If I print finalBase[i] during the first for loop, I get the right numbers, but after that, the second for loop is not printing anything. Why?

Answer 1

You are type casting Integer to Character, So it will consider your int as a ASCII value of some character. And It will add that character to your array instead of your number. So try following:

int baseChange (int base, int newBase, int num)
{
    int baseTen = toBaseTen(base, num); //give me a number on base 10
    char finalBase[24];
    int i;
    for (i = 0; baseTen != 0; i++)
    {
        int remain = baseTen % newBase;
        finalBase[i] = (char)(remain+48); //insert the last digit to the array
        baseTen /= newBase;
    }
    // Print finalBase from end to beginning in order to get the final number in the correct order:
    for (i--; i >= 0; i--)
    {
        printf("i is: %d... %c", i, finalBase[i]);
    }
    return SUCCESS_EXIT;
}

I've changed finalBase[i] = (char)(remain); to finalBase[i] = (char)(remain+48);.
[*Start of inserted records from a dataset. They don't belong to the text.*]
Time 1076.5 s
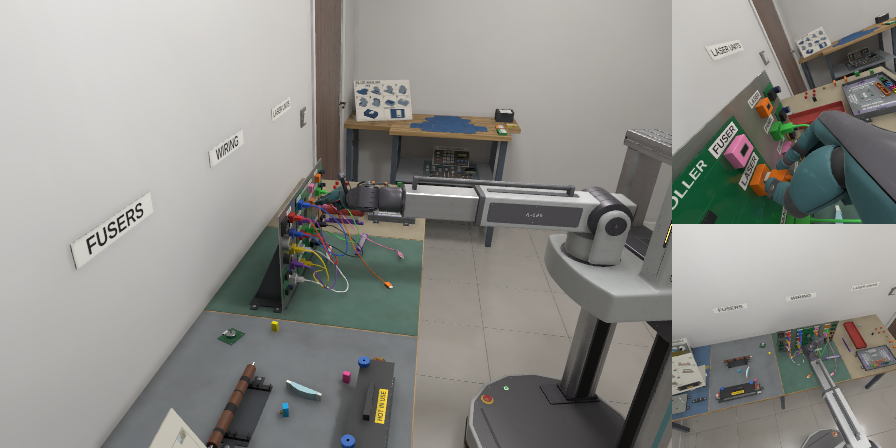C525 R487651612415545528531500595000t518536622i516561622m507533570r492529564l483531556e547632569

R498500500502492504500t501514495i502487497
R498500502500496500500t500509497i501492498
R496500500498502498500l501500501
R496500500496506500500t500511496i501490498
Because numerics in ASCII starts with 48 so add 48 to every number you get in the loop, so that it can be converted to 0-9. Thats it!

Second loop is not Printing anything WHY ?.

Because ASCII from 0-9 is not printable or are spaces and tabs.

Hope this will help you!

Answer 2

Needing assumptions about the encodings is always a source of trouble. Why not use a simple map? No assumptions about the encoding needed, you can even use the full Unicode range for the digits (Which would get a bit more complicated, although not that much).

#include <stdio.h>
#include <stdlib.h>

#define BC_OK         0
#define BC_ERROR_OB   1
#define BC_ERROR_NB   2

int baseChange(int, int, int);

int baseChange(int base, int newBase, int num)
{
  // ASCII allows for up to base 64 without starting to get in trouble
  // with characters used by others as special characters
  // you can reuse this map for the inverse function, too.
  const char *digits =
      "0123456789ABCDEFGHIJKLMNOPQRSTUVWXYZabcdefghijklmnopqrstuvwxyz+/";
  int baseTen = num;        //toBaseTen(base, num);
  // 24 were not enough (max would be 2^64 in base two)
  char finalBase[64];
  int i, remain;
  // always check the input
  if (base < 2 || base > 64) {
    return BC_ERROR_OB;
  }
  if (newBase < 2 || newBase > 64) {
    return BC_ERROR_NB;
  }
  // Ignore sign?
  // use shortcuts
  if(num == 0){
     i = 0;
     finalBase[0] = '0';
  } else {
     for (i = 0; baseTen != 0; i++) {
       remain = baseTen % newBase;
       // cutting the two bytes off should not be necessary, just in case
       finalBase[i] = digits[remain & 0xff];
       baseTen /= newBase;
     }
     i--;
  }
  for (; i >= 0; i--) {
    printf("i is: %d... %c\n", i, finalBase[i]);
  }
  return BC_OK;
}

// ALL CHECKS OMMITTED!

int main(int argc, char **argv)
{
  int input;
  int newbase;
  int ret;
  if (argc < 3) {
    fprintf(stderr, "Usage: %s integer new_base\n", argv[0]);
    exit(EXIT_FAILURE);
  }

  input = atoi(argv[1]);
  newbase = atoi(argv[2]);

  ret = baseChange(10, newbase, input);
  if (ret != BC_OK) {
    fprintf(stderr, "baseChange() failed with error number %d\n", ret);
    exit(EXIT_FAILURE);
  }
  exit(EXIT_SUCCESS);
}

Answer 3

You are not converting your remain to its ASCII code when you are doing finalBase[i] = (char)(remain);.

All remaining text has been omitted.